Häufig gestellte Fragen
Was ist das Ziel von Kinder- und Jugendparlamenten?
Ziel ist die aktive Mitwirkung von Kindern und Jugendlichen an politischen Entscheidungen. Sie sollen lernen, Verantwortung zu übernehmen und demokratische Handlungskompetenzen zu erwerben.
Werden alle Jugendlichen gleichermaßen durch Partizipationsangebote erreicht?
In der Realität zeigt sich oft eine soziale Selektivität. Jugendliche aus bildungsnahen Schichten partizipieren häufiger, während Kinder aus benachteiligten Verhältnissen oft unterrepräsentiert sind.

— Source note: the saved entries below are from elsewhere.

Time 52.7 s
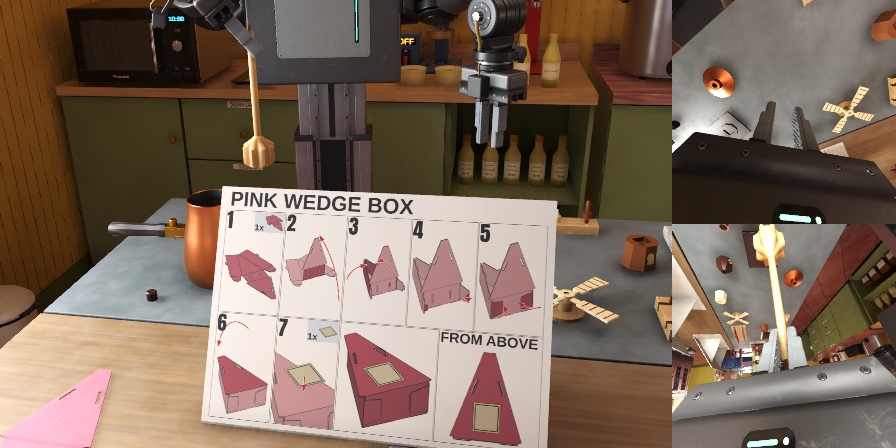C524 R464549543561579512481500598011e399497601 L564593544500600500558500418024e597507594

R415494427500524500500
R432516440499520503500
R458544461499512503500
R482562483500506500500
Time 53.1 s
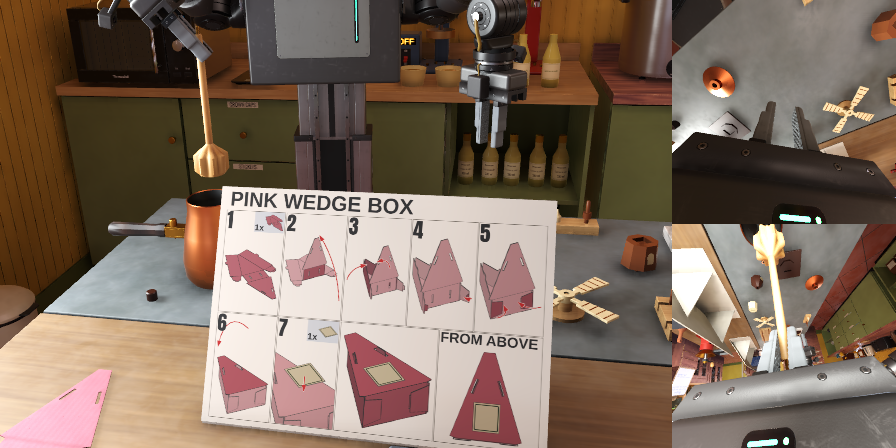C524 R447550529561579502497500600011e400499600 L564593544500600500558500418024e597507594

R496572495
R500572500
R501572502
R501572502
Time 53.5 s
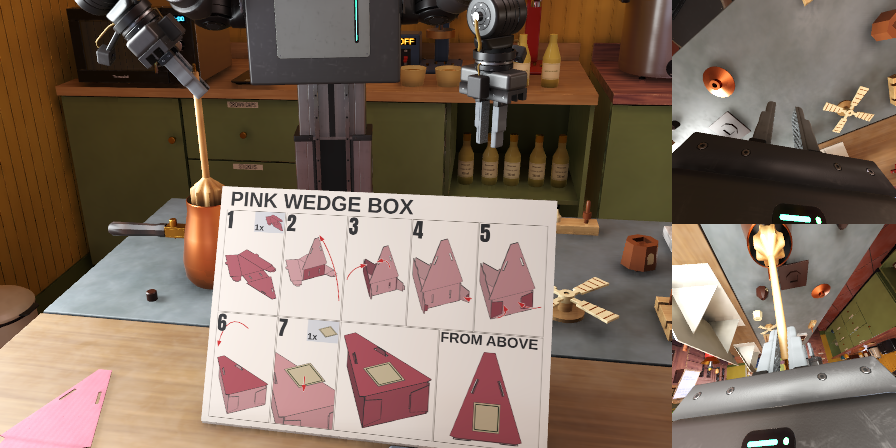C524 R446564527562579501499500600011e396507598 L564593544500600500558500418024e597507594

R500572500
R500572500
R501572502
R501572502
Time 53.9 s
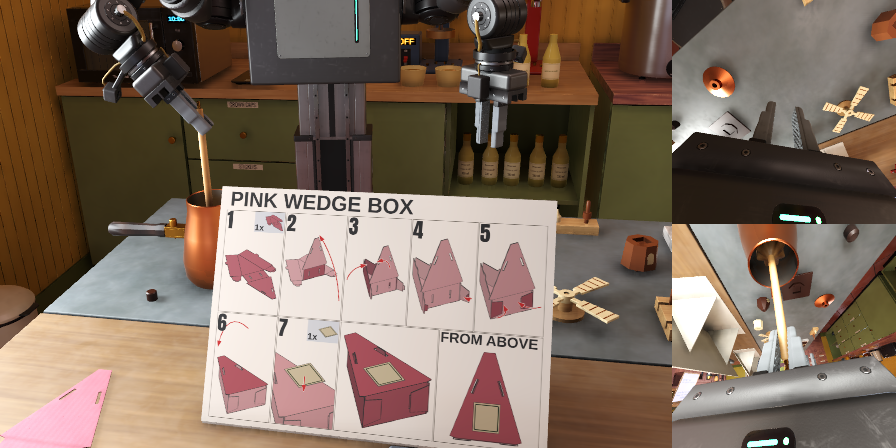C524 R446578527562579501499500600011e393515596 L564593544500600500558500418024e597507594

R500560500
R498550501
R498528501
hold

Wie erklärt Pierre Bourdieu die Ungleichheit bei der Partizipation?
Bourdieu nutzt die Begriffe „Habitus“ und „sozialer Raum“. Menschen mit hohem kulturellem und sozialem Kapital fühlen sich in parlamentarischen Strukturen eher „zu Hause“, während andere sich diesen Angeboten entziehen.
Was sind Leitlinien für eine erfolgreiche Jugendpartizipation?
Erfolgreiche Partizipation muss freiwillig, transparent und wirksam sein. Die Jugendlichen müssen erleben, dass ihre Beteiligung tatsächlich Einfluss auf Ergebnisse hat.
Welche Formen der Partizipation gibt es?
Man unterscheidet unter anderem zwischen offener Partizipation (z. B. Jugendtreffs), projektorientierter Partizipation (zeitlich begrenzt) und repräsentativer Partizipation (wie Jugendparlamente).